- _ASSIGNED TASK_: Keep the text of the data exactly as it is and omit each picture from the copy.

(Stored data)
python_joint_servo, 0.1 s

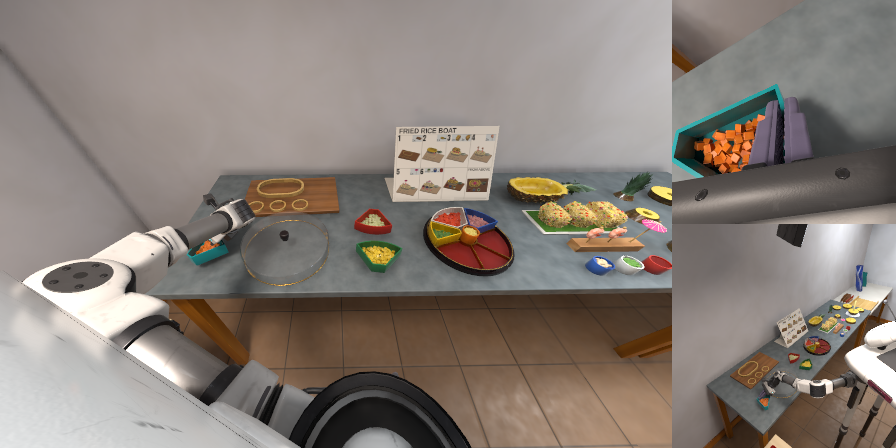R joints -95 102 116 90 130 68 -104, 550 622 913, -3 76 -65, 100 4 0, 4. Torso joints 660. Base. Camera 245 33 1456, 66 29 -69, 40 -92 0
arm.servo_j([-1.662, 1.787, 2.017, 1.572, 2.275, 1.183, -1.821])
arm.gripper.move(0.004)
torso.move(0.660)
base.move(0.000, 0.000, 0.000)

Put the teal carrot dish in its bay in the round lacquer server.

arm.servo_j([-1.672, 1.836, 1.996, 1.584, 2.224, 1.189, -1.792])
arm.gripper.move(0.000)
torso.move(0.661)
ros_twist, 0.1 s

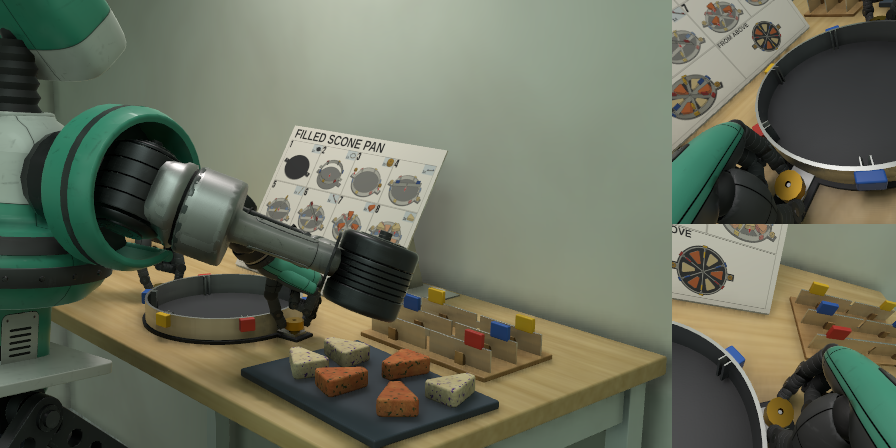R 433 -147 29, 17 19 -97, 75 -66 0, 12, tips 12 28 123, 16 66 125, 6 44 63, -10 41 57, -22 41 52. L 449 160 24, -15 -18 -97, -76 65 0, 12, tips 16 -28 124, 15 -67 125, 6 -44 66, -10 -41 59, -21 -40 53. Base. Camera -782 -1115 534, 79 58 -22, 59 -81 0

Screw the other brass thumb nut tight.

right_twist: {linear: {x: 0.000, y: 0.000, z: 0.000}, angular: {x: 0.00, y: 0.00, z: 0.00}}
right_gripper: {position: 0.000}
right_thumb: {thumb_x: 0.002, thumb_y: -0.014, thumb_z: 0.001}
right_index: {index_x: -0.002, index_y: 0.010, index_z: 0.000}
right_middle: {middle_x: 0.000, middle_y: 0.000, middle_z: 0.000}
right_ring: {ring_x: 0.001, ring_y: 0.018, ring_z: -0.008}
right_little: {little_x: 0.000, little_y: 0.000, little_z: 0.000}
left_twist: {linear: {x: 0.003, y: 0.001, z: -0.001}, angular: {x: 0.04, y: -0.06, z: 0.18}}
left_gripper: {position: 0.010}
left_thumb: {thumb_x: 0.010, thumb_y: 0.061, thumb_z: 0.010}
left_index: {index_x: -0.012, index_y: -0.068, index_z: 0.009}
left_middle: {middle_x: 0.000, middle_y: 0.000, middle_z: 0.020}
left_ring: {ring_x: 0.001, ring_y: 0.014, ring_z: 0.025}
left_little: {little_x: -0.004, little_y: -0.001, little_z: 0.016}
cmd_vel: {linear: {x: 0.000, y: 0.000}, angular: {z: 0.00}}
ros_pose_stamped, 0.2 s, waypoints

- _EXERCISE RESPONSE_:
python_joint_servo, 0.1 s

R joints -95 102 116 90 130 68 -104, 550 622 913, -3 76 -65, 100 4 0, 4. Torso joints 660. Base. Camera 245 33 1456, 66 29 -69, 40 -92 0
arm.servo_j([-1.662, 1.787, 2.017, 1.572, 2.275, 1.183, -1.821])
arm.gripper.move(0.004)
torso.move(0.660)
base.move(0.000, 0.000, 0.000)

Put the teal carrot dish in its bay in the round lacquer server.

arm.servo_j([-1.672, 1.836, 1.996, 1.584, 2.224, 1.189, -1.792])
arm.gripper.move(0.000)
torso.move(0.661)
ros_twist, 0.1 s

R 433 -147 29, 17 19 -97, 75 -66 0, 12, tips 12 28 123, 16 66 125, 6 44 63, -10 41 57, -22 41 52. L 449 160 24, -15 -18 -97, -76 65 0, 12, tips 16 -28 124, 15 -67 125, 6 -44 66, -10 -41 59, -21 -40 53. Base. Camera -782 -1115 534, 79 58 -22, 59 -81 0

Screw the other brass thumb nut tight.

right_twist: {linear: {x: 0.000, y: 0.000, z: 0.000}, angular: {x: 0.00, y: 0.00, z: 0.00}}
right_gripper: {position: 0.000}
right_thumb: {thumb_x: 0.002, thumb_y: -0.014, thumb_z: 0.001}
right_index: {index_x: -0.002, index_y: 0.010, index_z: 0.000}
right_middle: {middle_x: 0.000, middle_y: 0.000, middle_z: 0.000}
right_ring: {ring_x: 0.001, ring_y: 0.018, ring_z: -0.008}
right_little: {little_x: 0.000, little_y: 0.000, little_z: 0.000}
left_twist: {linear: {x: 0.003, y: 0.001, z: -0.001}, angular: {x: 0.04, y: -0.06, z: 0.18}}
left_gripper: {position: 0.010}
left_thumb: {thumb_x: 0.010, thumb_y: 0.061, thumb_z: 0.010}
left_index: {index_x: -0.012, index_y: -0.068, index_z: 0.009}
left_middle: {middle_x: 0.000, middle_y: 0.000, middle_z: 0.020}
left_ring: {ring_x: 0.001, ring_y: 0.014, ring_z: 0.025}
left_little: {little_x: -0.004, little_y: -0.001, little_z: 0.016}
cmd_vel: {linear: {x: 0.000, y: 0.000}, angular: {z: 0.00}}
ros_pose_stamped, 0.2 s, waypoints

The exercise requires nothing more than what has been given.